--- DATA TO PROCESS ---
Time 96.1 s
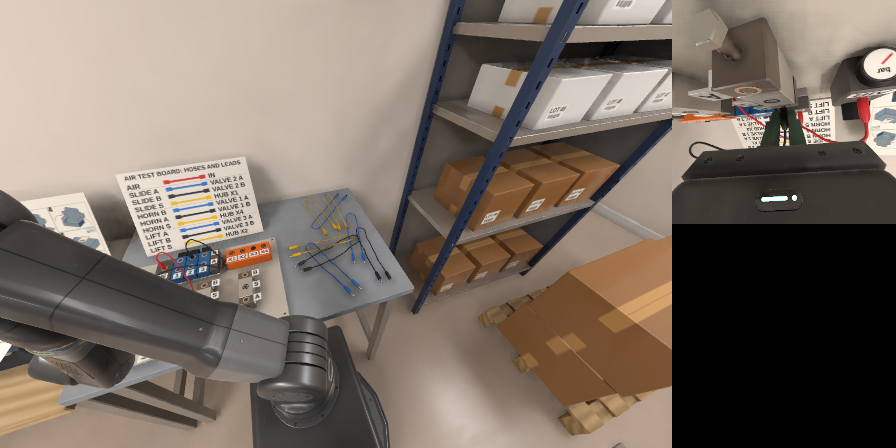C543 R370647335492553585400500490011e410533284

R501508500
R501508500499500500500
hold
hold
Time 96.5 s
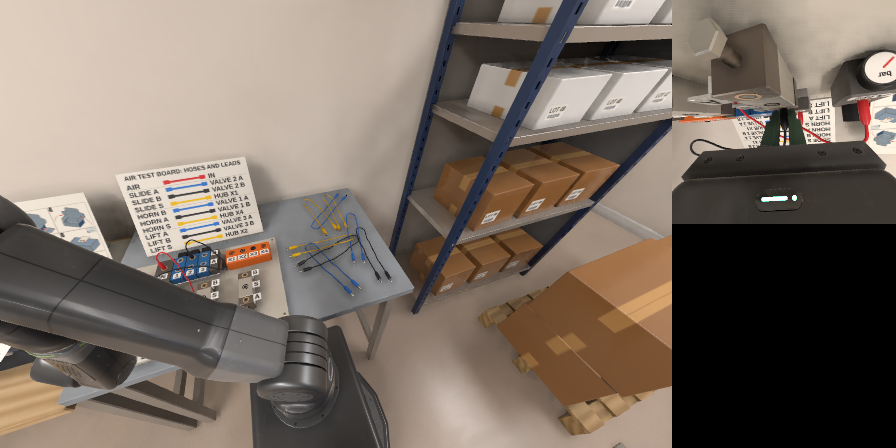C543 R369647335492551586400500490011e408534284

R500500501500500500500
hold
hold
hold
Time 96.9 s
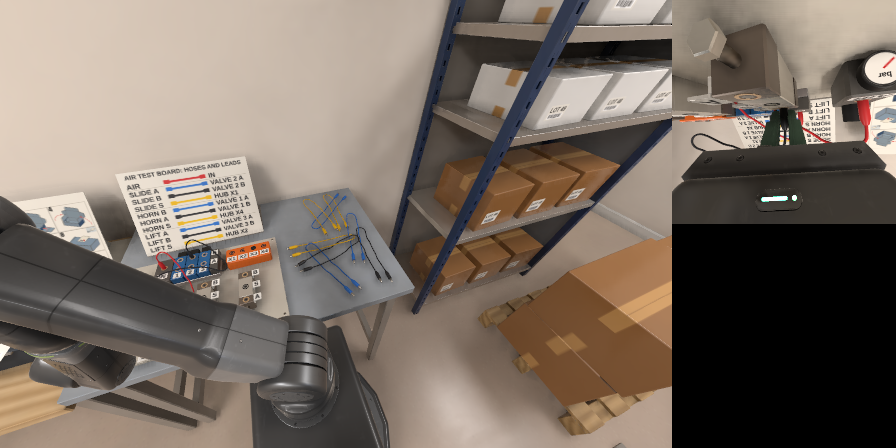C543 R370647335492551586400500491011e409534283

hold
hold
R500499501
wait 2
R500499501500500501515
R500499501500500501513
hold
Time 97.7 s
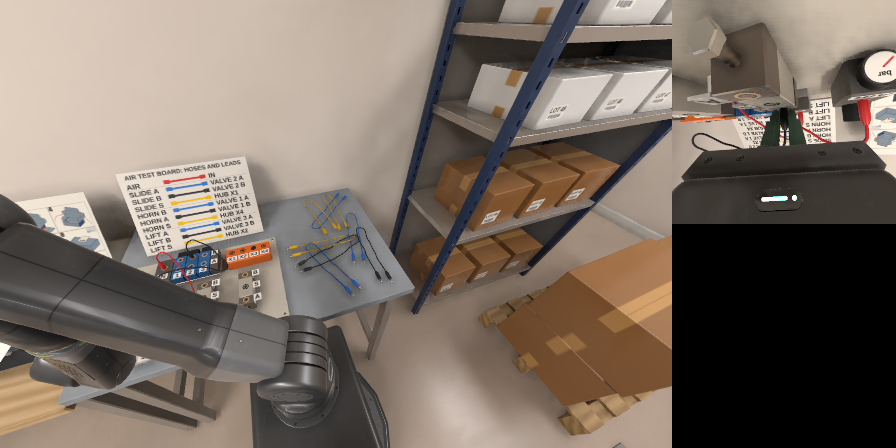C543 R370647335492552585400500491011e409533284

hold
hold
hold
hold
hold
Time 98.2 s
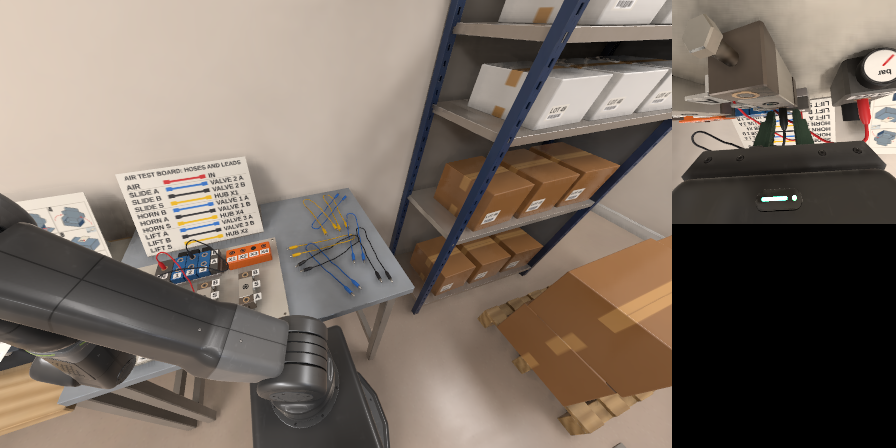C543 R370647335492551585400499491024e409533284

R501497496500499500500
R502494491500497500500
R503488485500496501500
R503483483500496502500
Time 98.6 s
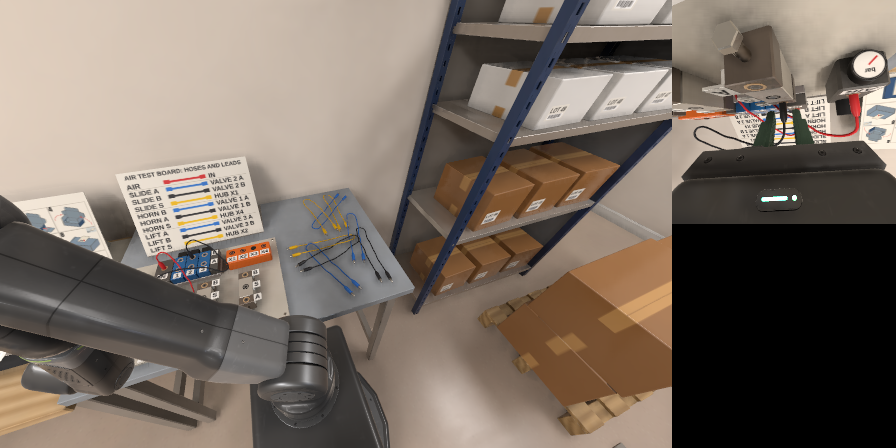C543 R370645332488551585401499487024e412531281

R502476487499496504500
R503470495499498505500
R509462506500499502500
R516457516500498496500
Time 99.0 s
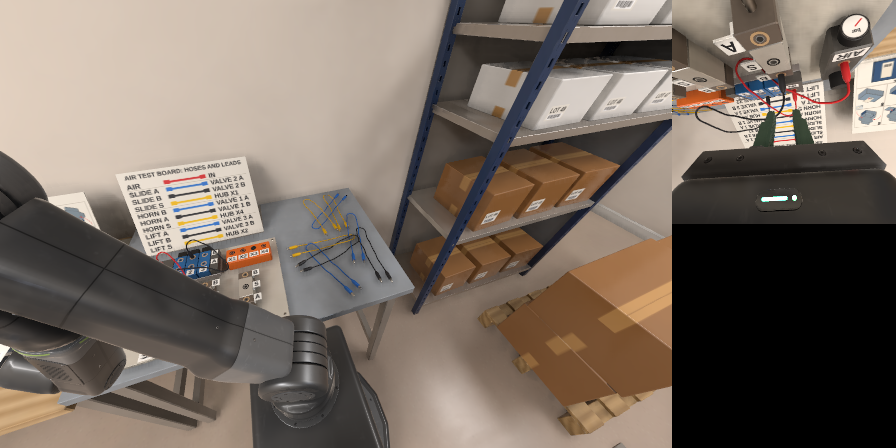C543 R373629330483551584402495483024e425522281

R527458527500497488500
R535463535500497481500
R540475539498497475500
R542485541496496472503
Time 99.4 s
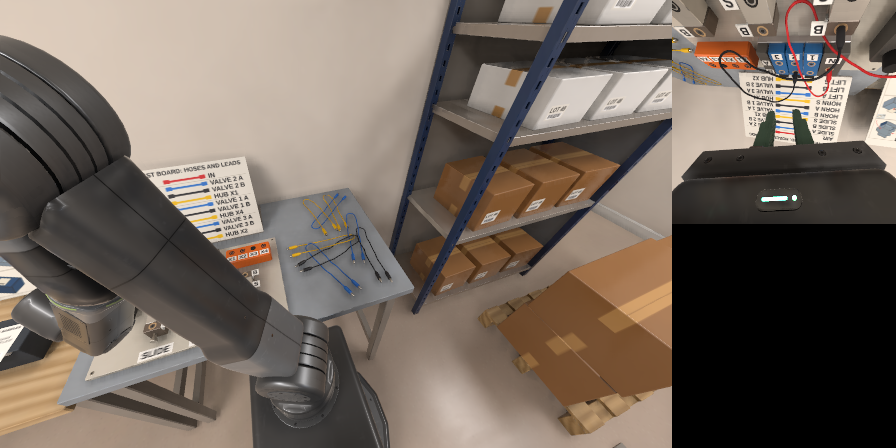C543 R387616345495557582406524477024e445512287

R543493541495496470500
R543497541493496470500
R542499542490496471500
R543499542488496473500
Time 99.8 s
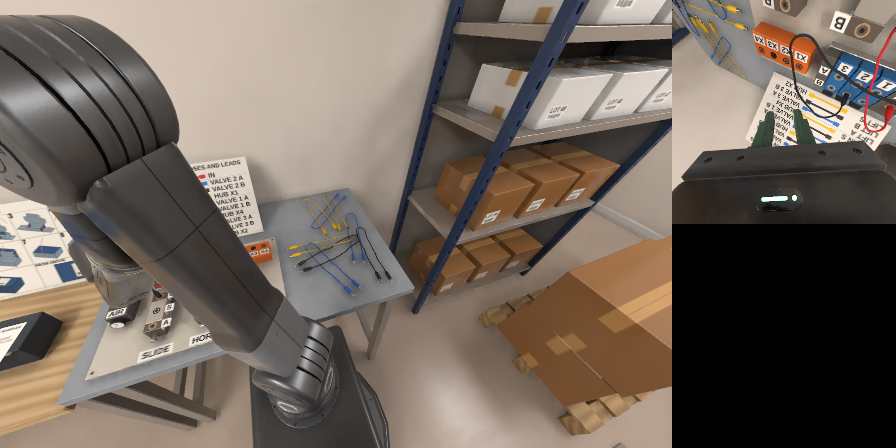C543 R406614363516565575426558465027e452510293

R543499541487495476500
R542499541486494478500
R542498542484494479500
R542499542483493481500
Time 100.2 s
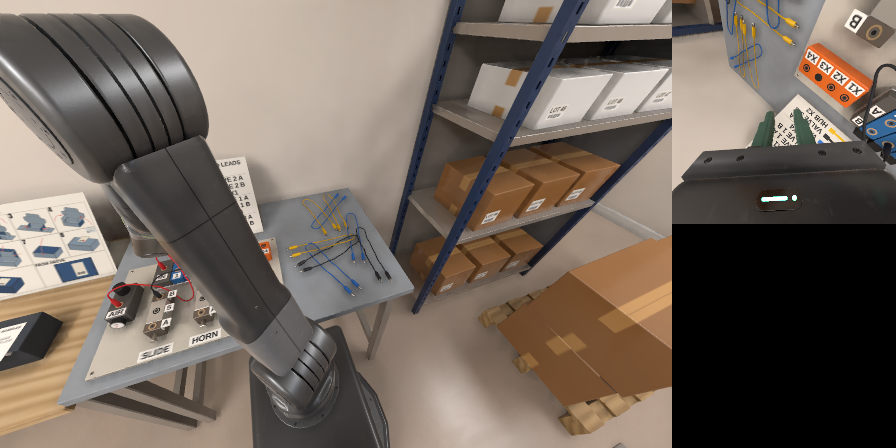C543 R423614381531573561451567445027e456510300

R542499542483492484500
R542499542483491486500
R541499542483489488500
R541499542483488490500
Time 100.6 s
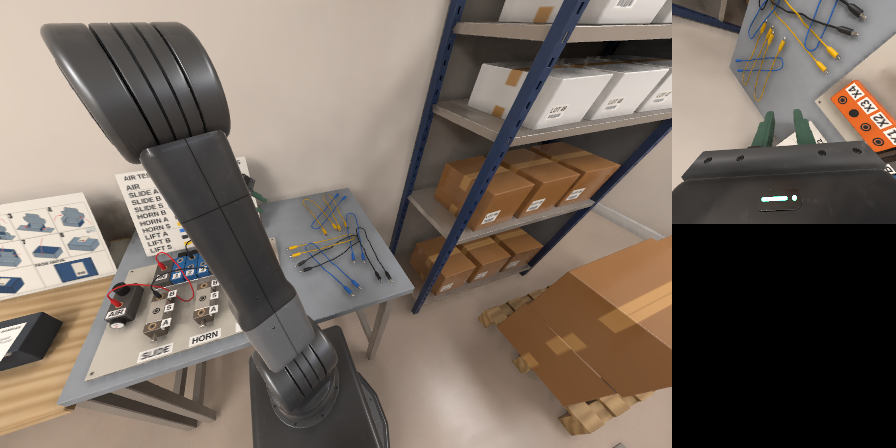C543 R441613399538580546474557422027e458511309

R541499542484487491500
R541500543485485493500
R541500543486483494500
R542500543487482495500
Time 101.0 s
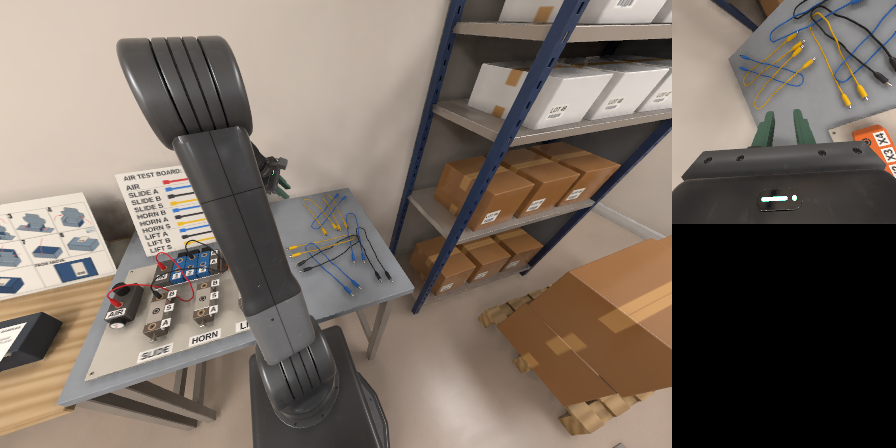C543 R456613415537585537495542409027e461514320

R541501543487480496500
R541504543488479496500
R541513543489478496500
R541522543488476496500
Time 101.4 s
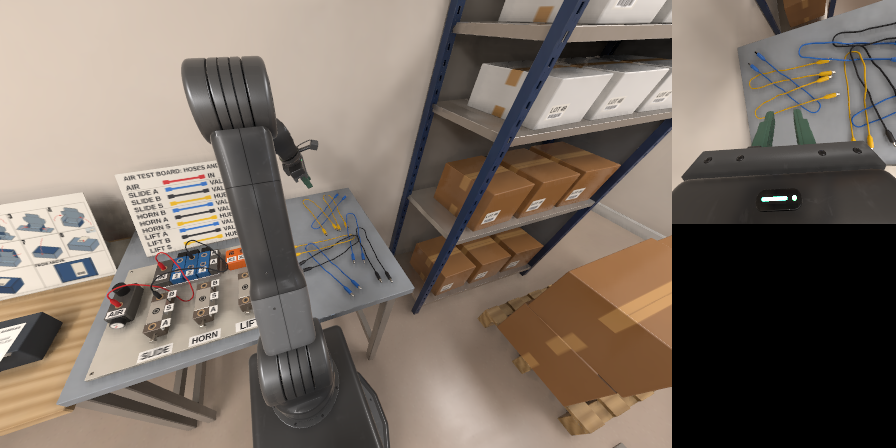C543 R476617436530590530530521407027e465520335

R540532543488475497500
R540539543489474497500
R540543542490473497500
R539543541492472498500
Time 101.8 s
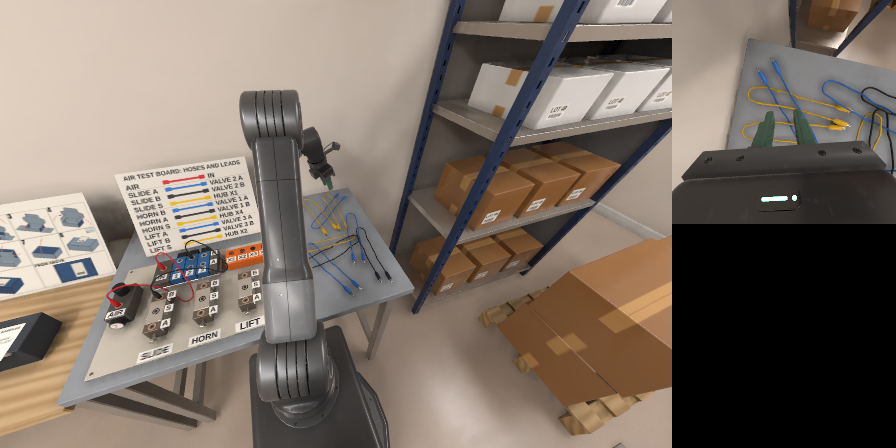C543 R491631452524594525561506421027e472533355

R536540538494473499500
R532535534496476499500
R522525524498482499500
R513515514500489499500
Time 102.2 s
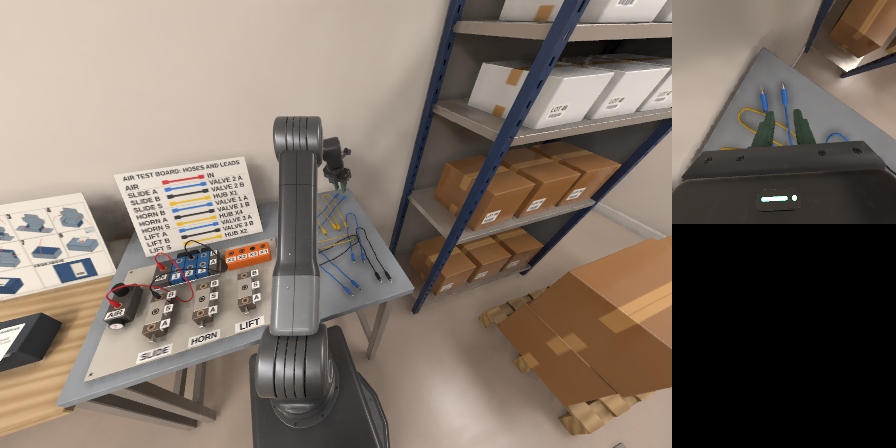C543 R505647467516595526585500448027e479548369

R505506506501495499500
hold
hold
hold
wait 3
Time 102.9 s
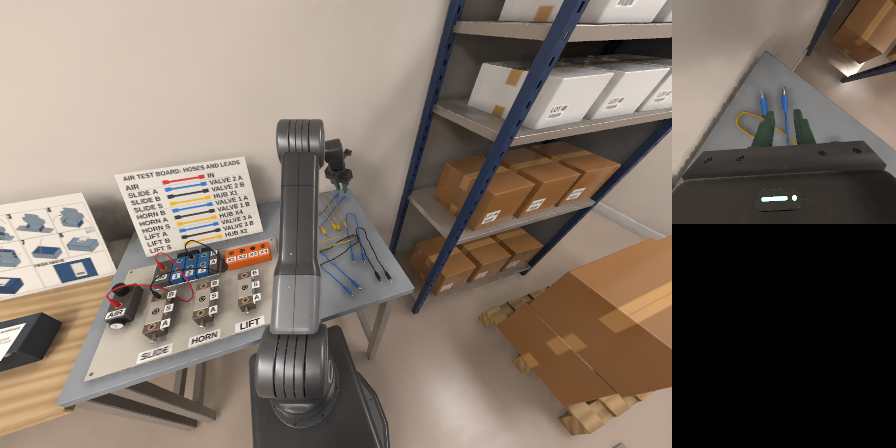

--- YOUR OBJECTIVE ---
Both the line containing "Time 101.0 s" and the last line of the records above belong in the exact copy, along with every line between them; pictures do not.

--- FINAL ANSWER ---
Time 101.0 s
C543 R456613415537585537495542409027e461514320

R541501543487480496500
R541504543488479496500
R541513543489478496500
R541522543488476496500
Time 101.4 s
C543 R476617436530590530530521407027e465520335

R540532543488475497500
R540539543489474497500
R540543542490473497500
R539543541492472498500
Time 101.8 s
C543 R491631452524594525561506421027e472533355

R536540538494473499500
R532535534496476499500
R522525524498482499500
R513515514500489499500
Time 102.2 s
C543 R505647467516595526585500448027e479548369

R505506506501495499500
hold
hold
hold
wait 3
Time 102.9 s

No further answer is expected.